清凉的,浅淡的梅花香信息素。
那是他曾经被收留时沉浸其中的味道。
后来他从那个雌性的身边逃走,这个味道追了他很长很长一段路。
追到他在某个无人角落里,终于忍不住蹲下来干呕的时候。
催情剂让他的理智碎成齑粉,但这个味道像一颗钉子,准确地钉在了意识残存的最后一寸清明上。
云蚀月的嘴唇动了。
干裂的,带着血痕的嘴唇微张。
发出了些许浅淡的声音。
或许根本算不上声音,只是些许气音而已。
但沈时安听到了。
“标记我……”
沈时安低头看他。
云蚀月的手指在她手腕上先是收紧。
紧接着又慌忙松开,转而去抓自己,手上青筋迭起。
像是在极力按捺着什么。
“求……求您……标记我……”
泪水从那双涣散的眼中涌出来,滚过鬓角,滴在诊疗台上。
“我错了,真的错了……”
“我对不起您……”
“我不想死,求您,标记我……”
声音断断续续,被呜咽和喘息撕碎了一半。
但每一个字都是清晰的。
每一个字都带着把自尊撕开了递出去的决绝。
沈时安沉默着。
口袋里的大熊猫幼崽不知什么时候把整张脸都埋了进去,一动不动。
门外的走廊里,白凛川靠在墙上,闭着眼睛,双手插在口袋里。
指关节捏得发白。
赤耀辰盘腿坐在地上,头靠着墙壁仰着,赤红色的眼瞳盯着天花板上的灯管。
两个人都很安静。
安静得不像话。
医疗舱里。
沈时安伸出手。
她的指尖抵住了云蚀月后颈那颗红肿搏动的腺体。
云蚀月的身体猛地弓了起来。
一声带着哭腔的呻吟从喉咙里冲出来,银白色的兔耳朵瞬间竖直了。
仅仅是片刻的功夫,便又软了回去。
他浑身都在抖。
像一片被暴风雨折断了的白色花瓣。
沈时安的指腹按在那颗腺体上,感受着下面几乎要沸腾的温度。
她的眼神很淡。
像在审视一件需要修理的物品。
但按在腺体上的手指,力道很轻。
“你知道你在说什么吗?”沈时安开口了。
云蚀月的嘴唇在动,但说不出完整的句子了。
催情剂第三波药效已经开始了。
80.6%。
81.2%。
81.9%。
诊疗床边的实时监测仪上,崩溃值的数字在以肉眼可见的速度跳动。
沈时安看了一眼那个数字。
然后她低下头,凑近了云蚀月的耳边。
“我可以标记你。
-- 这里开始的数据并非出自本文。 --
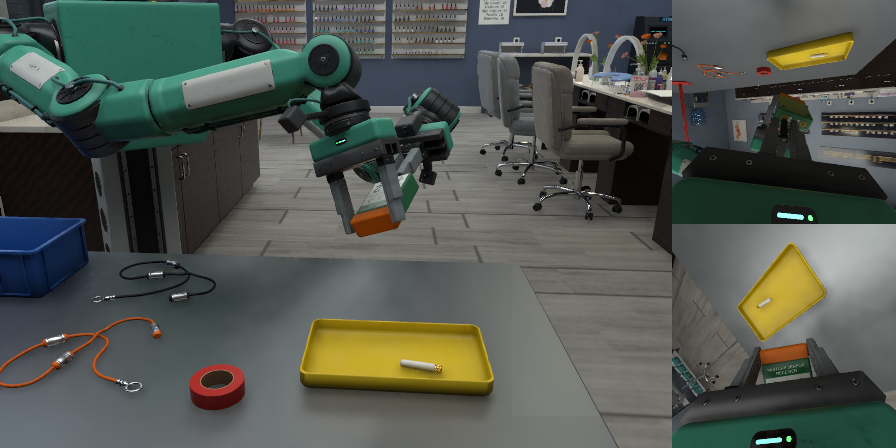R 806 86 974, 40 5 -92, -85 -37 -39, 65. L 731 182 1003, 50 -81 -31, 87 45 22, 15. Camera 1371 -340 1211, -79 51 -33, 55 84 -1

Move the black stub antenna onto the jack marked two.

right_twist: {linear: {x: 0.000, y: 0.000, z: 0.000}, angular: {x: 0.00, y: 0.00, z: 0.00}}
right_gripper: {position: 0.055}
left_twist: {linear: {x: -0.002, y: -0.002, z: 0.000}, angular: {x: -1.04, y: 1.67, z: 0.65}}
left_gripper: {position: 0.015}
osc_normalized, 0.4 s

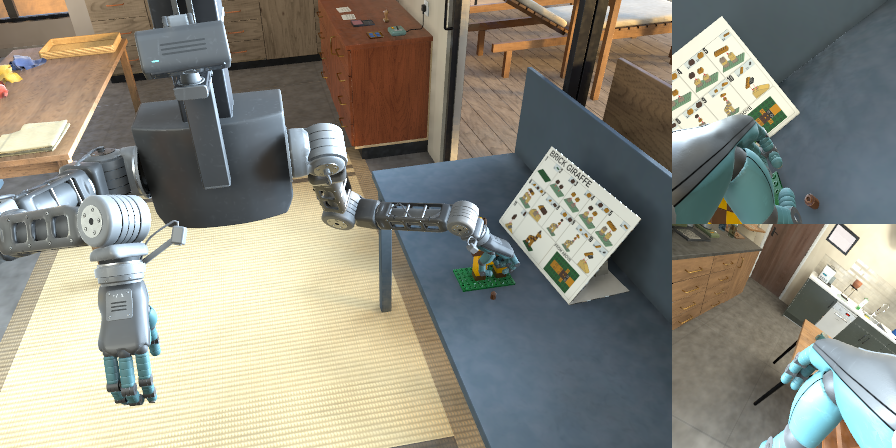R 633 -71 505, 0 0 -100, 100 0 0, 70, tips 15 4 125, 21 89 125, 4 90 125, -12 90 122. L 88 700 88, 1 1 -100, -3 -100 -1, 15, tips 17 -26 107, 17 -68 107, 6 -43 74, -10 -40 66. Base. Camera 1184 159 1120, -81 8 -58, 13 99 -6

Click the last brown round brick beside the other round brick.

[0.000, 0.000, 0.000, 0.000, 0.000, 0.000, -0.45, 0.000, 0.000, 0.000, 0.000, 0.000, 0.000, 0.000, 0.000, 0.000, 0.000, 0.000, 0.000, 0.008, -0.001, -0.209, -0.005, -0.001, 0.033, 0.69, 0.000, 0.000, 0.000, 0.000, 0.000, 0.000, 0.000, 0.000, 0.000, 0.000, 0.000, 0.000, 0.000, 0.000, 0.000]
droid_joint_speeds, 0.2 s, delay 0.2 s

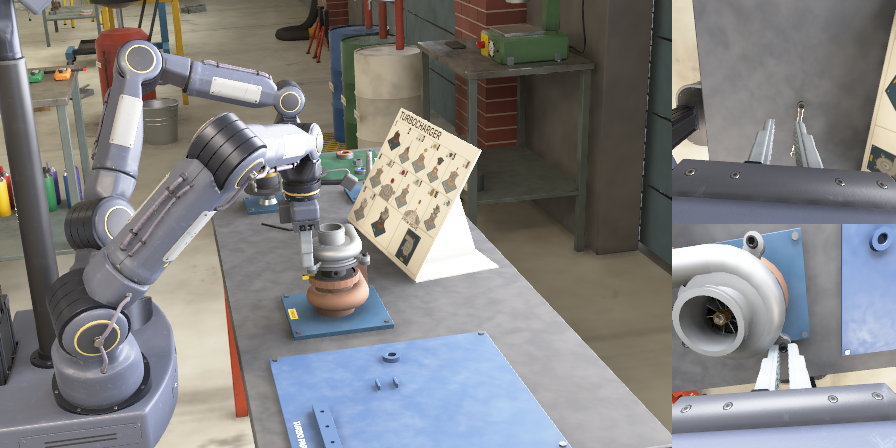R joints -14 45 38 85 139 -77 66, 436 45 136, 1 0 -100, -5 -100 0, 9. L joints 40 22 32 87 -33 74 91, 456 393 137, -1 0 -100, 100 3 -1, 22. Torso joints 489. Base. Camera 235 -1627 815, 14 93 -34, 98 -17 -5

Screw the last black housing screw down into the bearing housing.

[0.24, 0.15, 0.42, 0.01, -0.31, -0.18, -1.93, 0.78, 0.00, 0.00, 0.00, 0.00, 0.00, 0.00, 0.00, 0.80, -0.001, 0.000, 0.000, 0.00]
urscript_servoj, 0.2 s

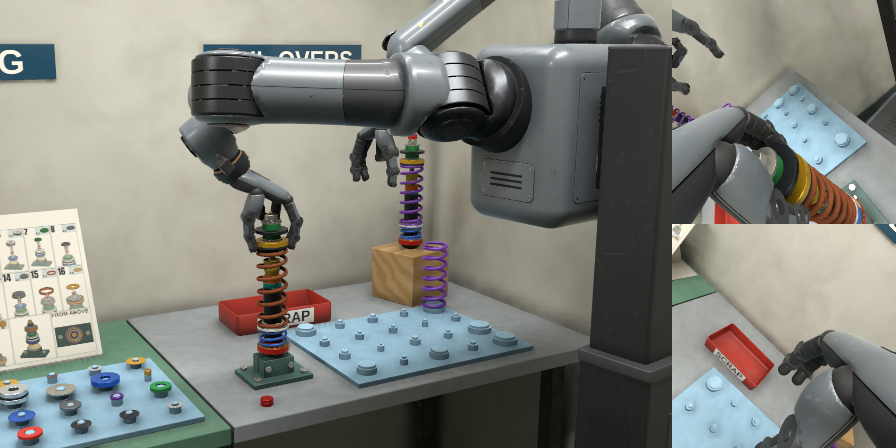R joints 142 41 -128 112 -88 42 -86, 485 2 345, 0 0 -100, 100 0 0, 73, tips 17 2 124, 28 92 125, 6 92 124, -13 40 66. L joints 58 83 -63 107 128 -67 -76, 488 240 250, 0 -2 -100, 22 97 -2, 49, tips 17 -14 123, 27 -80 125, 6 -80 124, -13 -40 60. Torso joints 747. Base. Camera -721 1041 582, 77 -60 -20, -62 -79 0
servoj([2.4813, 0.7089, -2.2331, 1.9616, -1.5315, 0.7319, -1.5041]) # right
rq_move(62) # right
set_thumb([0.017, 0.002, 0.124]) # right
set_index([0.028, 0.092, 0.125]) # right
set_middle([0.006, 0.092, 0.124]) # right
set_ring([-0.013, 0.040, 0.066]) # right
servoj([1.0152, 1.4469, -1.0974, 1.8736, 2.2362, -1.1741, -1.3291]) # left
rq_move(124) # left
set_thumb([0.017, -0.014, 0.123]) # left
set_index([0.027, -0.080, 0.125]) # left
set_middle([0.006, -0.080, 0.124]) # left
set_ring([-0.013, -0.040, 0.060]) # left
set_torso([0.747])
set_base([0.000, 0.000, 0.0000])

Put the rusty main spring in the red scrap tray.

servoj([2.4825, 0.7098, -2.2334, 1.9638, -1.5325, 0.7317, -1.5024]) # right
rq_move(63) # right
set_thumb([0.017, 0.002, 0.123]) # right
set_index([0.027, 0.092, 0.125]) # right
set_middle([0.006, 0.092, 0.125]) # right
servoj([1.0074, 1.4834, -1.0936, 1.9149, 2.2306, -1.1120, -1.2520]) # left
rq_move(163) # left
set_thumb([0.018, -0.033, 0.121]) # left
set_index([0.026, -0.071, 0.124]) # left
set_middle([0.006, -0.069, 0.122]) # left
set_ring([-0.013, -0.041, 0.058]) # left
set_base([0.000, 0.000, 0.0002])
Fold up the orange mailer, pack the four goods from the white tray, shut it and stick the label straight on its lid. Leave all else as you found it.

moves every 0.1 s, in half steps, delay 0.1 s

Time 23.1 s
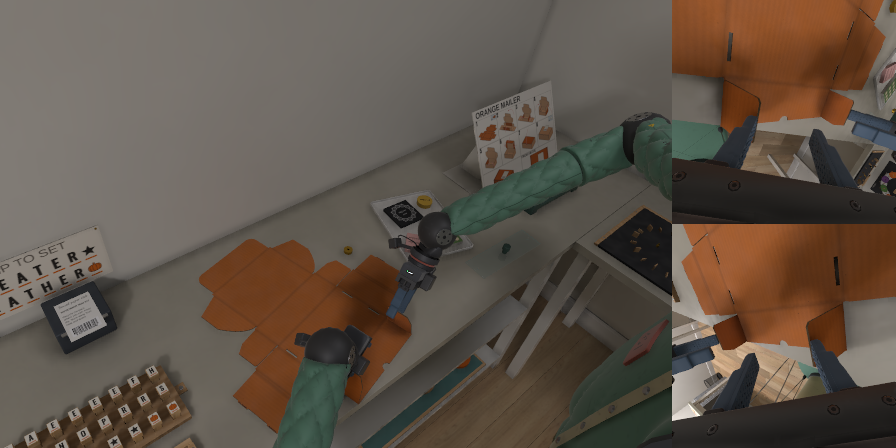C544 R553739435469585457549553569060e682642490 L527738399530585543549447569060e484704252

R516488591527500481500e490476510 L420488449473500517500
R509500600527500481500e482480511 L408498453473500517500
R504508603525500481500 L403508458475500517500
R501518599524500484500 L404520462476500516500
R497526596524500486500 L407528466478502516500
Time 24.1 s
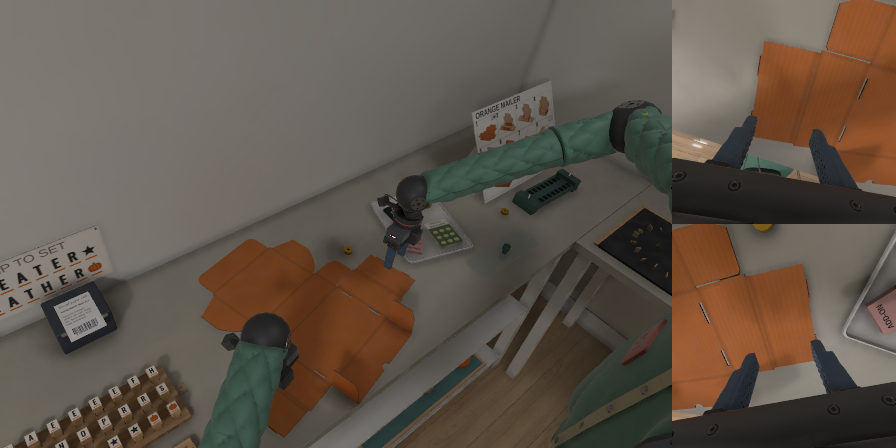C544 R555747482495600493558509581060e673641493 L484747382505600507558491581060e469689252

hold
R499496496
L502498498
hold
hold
”
云蚀月的身体僵住了。
“但标记之后,你就是我的了。”
“不是暂时的,不是你想来就来想走就走的。”
“是永远的。”
“听懂了吗?”
云蚀月的手在她腕间颤抖。
然后那只手慢慢滑上来,滑过沈时安的手背,手臂的内侧......
最后攥住了她的衣袖。
像攥住了整个世界。
“……懂。”
一个字。
被泪水和喘息泡得发酥的一个字。
但那双泪眼模糊的鲜红色瞳孔里,有一样东西是清醒的。
是一个被自己族群当作货物出卖的、被关在笼子里被鞭打的、
曾经以为自己完全不值得被任何人善待的雄性......
在跌入深渊的最后一秒,看到那道逆光走来的身影时,做出的、豁出一切的选择。
何其有幸,又是何其庆幸。
他没有坠入深渊,而是等来了救赎。
沈时安看着那双眼睛。
拉过云蚀月的手,将他重新拢进怀里。
一只手扣住他的后脑。
低下头。
嘴唇贴近了那颗滚烫的、搏动不止的腺体。
医疗舱的灯光在两个人的轮廓上投下交叠的影子。
门外。
白凛川的手从口袋里抽了出来。
指间无声地凝出了一片冰晶。
然后又无声地碎了。
赤耀辰侧过头,看了白凛川一眼。